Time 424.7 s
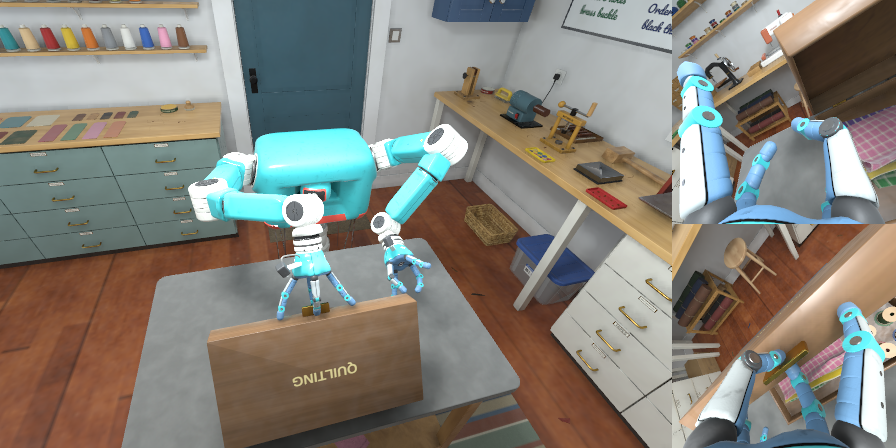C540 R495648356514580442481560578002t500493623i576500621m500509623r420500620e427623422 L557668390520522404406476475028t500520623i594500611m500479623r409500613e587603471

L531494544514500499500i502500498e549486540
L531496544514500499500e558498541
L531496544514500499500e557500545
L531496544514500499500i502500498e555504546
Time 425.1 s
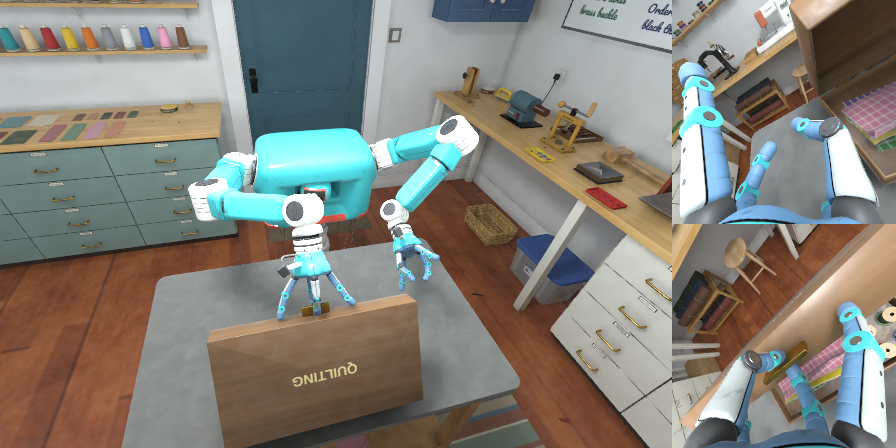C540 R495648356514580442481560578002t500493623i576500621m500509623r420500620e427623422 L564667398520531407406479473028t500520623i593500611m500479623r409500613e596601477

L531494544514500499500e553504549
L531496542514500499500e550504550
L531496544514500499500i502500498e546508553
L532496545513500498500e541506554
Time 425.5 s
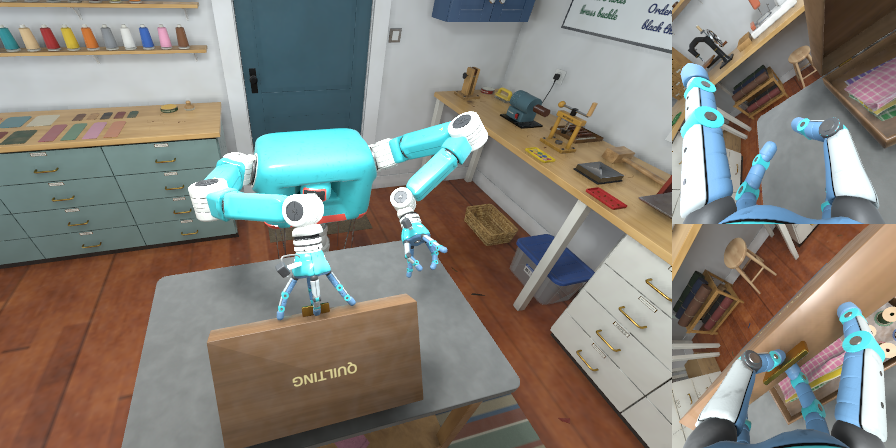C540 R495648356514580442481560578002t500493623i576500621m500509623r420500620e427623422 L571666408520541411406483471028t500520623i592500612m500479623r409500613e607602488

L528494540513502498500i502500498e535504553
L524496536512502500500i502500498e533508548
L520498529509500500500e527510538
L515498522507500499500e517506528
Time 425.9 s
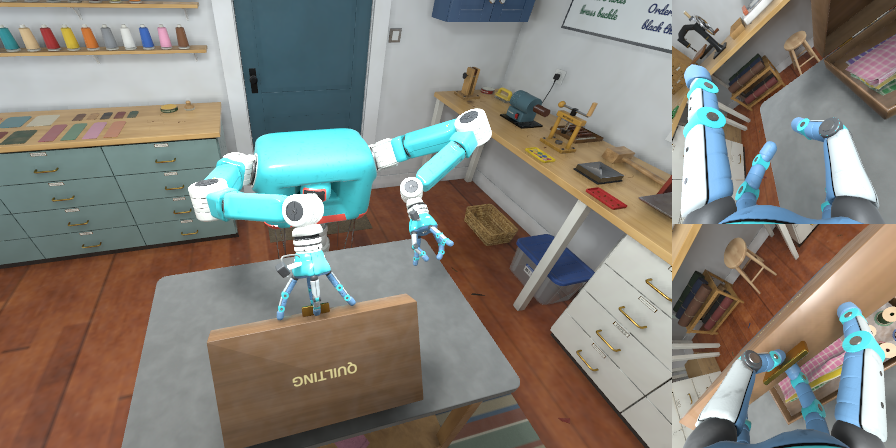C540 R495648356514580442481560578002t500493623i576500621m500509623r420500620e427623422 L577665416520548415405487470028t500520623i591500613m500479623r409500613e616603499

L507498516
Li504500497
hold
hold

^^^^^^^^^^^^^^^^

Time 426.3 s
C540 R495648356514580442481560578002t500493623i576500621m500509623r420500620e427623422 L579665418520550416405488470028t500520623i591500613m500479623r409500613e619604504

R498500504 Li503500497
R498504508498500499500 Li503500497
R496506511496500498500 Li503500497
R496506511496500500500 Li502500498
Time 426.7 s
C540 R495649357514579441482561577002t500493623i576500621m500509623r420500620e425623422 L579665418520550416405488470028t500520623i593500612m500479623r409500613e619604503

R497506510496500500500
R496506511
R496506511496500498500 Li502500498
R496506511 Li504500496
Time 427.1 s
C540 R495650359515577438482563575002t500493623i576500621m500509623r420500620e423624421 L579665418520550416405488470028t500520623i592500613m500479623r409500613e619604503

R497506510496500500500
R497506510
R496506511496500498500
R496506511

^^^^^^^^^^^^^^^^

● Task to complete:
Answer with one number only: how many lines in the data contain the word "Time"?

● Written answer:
7